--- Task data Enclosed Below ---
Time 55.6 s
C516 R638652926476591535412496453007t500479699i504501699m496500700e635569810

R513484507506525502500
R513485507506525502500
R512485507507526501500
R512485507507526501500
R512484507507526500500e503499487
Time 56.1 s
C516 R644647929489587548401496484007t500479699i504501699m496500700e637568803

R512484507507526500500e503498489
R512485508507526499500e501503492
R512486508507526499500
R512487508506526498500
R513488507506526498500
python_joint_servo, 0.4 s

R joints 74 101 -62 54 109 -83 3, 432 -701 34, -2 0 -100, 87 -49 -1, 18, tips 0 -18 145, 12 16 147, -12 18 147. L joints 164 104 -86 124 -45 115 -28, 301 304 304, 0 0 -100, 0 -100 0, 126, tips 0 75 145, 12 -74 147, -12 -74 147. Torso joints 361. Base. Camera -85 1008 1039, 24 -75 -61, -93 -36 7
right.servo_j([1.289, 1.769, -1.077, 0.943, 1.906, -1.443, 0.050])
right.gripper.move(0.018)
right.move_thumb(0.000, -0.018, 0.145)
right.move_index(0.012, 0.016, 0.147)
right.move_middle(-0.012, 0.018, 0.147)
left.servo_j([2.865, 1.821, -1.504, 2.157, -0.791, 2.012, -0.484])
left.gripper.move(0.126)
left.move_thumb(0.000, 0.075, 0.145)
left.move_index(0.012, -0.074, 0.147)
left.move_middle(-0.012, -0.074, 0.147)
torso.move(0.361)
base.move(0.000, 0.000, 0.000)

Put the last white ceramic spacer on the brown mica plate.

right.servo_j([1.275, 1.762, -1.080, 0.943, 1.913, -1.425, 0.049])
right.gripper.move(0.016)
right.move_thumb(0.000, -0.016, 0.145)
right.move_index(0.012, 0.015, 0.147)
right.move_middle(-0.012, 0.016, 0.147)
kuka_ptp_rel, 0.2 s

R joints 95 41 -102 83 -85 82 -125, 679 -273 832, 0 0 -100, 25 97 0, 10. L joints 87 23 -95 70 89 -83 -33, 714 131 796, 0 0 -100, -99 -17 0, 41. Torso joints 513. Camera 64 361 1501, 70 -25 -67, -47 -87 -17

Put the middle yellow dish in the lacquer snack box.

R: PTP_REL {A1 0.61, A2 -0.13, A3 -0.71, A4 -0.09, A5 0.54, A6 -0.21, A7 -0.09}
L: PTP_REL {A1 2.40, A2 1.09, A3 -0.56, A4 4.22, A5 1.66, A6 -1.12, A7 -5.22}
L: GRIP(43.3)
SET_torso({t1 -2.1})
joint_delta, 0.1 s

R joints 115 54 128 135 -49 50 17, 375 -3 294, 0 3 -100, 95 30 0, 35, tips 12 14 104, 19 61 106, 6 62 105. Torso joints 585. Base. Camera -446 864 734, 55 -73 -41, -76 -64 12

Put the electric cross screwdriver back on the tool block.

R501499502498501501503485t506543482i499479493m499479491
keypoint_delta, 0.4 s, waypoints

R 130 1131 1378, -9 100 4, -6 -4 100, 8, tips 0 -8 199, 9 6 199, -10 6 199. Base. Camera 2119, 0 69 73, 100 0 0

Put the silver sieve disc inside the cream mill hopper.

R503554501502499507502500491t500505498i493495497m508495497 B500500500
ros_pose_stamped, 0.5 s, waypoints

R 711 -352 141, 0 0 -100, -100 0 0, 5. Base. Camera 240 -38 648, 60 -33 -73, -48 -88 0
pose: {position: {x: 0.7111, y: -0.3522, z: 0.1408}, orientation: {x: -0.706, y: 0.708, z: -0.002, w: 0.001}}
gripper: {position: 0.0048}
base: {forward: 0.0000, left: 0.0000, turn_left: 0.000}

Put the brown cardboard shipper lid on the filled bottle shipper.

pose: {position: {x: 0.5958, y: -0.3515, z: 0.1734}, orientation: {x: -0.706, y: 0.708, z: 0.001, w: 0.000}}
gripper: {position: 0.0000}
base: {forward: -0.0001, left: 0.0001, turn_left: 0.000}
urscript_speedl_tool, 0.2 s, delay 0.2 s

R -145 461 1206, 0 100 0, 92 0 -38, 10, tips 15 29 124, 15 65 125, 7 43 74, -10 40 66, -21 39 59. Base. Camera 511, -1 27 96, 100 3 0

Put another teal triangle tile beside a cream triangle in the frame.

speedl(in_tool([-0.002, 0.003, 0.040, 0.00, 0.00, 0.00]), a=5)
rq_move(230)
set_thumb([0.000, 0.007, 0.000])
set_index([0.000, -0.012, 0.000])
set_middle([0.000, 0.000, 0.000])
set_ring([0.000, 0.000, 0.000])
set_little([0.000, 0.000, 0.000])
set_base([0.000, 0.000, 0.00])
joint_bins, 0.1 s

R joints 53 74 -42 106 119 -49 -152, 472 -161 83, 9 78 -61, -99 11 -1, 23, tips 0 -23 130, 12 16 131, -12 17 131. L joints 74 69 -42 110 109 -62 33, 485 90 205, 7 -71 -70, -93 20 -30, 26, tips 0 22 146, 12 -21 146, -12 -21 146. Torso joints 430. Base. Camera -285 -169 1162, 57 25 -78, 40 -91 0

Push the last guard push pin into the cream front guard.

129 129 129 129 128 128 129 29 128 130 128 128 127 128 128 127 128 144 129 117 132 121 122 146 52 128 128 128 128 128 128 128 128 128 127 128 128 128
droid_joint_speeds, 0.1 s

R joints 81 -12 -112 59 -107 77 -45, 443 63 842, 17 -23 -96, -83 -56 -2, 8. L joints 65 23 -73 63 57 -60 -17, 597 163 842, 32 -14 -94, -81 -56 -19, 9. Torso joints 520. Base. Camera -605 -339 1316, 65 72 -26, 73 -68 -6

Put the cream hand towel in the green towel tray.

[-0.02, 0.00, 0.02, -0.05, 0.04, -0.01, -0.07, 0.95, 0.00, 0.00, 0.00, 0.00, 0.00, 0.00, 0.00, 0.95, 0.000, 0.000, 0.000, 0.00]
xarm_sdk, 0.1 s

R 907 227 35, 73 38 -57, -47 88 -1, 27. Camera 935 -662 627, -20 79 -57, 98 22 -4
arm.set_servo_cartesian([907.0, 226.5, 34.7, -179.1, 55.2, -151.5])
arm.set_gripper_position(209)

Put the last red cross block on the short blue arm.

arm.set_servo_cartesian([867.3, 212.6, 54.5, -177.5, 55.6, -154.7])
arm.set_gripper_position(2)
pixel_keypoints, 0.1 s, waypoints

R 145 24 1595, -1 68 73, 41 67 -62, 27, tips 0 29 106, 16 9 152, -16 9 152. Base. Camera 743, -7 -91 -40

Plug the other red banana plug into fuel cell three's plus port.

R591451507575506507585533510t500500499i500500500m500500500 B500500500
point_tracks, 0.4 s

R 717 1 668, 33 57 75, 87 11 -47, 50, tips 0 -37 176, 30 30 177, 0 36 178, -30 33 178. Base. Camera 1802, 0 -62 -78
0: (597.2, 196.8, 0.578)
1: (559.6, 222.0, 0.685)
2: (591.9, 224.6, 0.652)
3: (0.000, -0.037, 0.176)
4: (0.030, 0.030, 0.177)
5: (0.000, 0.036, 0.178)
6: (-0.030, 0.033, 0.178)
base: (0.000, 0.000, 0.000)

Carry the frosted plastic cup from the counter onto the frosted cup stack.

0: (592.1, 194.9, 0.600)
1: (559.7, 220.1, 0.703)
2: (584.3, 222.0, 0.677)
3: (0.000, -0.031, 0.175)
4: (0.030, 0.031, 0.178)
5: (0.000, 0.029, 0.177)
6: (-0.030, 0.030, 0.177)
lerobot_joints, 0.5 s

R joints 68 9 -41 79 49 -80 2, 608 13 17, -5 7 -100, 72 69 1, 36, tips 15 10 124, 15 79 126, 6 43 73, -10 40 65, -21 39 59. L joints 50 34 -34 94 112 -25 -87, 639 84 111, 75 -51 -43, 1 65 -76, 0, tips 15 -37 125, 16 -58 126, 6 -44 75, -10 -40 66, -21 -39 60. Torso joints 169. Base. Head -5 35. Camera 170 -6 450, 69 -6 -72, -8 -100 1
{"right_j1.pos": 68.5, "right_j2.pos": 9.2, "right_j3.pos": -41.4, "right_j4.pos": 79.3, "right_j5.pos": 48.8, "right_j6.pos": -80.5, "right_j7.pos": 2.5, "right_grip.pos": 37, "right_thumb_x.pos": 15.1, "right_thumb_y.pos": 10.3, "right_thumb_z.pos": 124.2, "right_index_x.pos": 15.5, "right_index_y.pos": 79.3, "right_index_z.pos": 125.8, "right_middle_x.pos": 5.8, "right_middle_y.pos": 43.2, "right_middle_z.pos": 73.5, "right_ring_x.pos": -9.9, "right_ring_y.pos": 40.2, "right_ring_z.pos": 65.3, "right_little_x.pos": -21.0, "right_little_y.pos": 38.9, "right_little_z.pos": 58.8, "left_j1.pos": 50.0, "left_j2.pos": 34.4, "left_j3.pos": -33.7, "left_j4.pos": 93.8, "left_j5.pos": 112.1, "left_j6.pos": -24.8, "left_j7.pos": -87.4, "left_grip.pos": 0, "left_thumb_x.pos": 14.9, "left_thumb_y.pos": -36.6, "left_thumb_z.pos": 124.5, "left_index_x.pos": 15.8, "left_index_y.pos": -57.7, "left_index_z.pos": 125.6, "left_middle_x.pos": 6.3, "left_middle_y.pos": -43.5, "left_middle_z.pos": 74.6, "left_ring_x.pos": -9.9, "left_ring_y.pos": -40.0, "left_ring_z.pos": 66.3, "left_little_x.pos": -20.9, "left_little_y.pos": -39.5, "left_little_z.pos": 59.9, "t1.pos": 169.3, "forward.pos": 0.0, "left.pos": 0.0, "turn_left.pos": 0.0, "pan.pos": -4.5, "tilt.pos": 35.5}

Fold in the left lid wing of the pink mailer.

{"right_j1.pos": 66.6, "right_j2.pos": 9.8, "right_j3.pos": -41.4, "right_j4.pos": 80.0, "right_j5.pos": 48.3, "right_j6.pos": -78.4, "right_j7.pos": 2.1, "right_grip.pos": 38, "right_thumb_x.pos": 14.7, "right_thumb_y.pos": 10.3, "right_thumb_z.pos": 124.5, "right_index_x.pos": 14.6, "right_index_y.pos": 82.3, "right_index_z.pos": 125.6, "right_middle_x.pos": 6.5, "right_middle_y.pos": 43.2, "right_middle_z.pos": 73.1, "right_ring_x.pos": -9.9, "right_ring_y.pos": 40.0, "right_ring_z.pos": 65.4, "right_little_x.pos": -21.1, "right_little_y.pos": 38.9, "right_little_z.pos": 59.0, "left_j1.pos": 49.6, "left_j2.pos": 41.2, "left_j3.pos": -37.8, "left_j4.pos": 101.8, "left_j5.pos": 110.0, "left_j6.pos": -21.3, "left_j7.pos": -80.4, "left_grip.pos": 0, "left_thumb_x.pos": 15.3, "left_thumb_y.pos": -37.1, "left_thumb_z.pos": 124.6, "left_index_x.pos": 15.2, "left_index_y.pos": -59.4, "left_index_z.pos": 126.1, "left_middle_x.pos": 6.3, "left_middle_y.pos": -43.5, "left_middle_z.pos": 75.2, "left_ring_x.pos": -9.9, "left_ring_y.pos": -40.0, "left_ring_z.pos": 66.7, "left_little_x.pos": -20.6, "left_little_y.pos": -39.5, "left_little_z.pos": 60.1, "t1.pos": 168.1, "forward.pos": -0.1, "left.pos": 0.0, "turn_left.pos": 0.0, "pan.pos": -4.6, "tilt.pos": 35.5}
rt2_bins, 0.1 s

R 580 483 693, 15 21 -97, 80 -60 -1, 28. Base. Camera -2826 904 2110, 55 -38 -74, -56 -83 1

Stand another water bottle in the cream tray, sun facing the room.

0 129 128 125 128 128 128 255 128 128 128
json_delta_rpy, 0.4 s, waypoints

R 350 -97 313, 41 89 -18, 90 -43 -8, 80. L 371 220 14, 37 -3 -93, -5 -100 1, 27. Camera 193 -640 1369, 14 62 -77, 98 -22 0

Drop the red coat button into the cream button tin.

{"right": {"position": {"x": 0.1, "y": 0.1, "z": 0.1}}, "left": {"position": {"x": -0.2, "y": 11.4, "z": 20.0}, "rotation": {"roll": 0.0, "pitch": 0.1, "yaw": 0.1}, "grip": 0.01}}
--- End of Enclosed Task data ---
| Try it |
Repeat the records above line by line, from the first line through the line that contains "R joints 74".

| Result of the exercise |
Time 55.6 s
C516 R638652926476591535412496453007t500479699i504501699m496500700e635569810

R513484507506525502500
R513485507506525502500
R512485507507526501500
R512485507507526501500
R512484507507526500500e503499487
Time 56.1 s
C516 R644647929489587548401496484007t500479699i504501699m496500700e637568803

R512484507507526500500e503498489
R512485508507526499500e501503492
R512486508507526499500
R512487508506526498500
R513488507506526498500
python_joint_servo, 0.4 s

R joints 74 101 -62 54 109 -83 3, 432 -701 34, -2 0 -100, 87 -49 -1, 18, tips 0 -18 145, 12 16 147, -12 18 147. L joints 164 104 -86 124 -45 115 -28, 301 304 304, 0 0 -100, 0 -100 0, 126, tips 0 75 145, 12 -74 147, -12 -74 147. Torso joints 361. Base. Camera -85 1008 1039, 24 -75 -61, -93 -36 7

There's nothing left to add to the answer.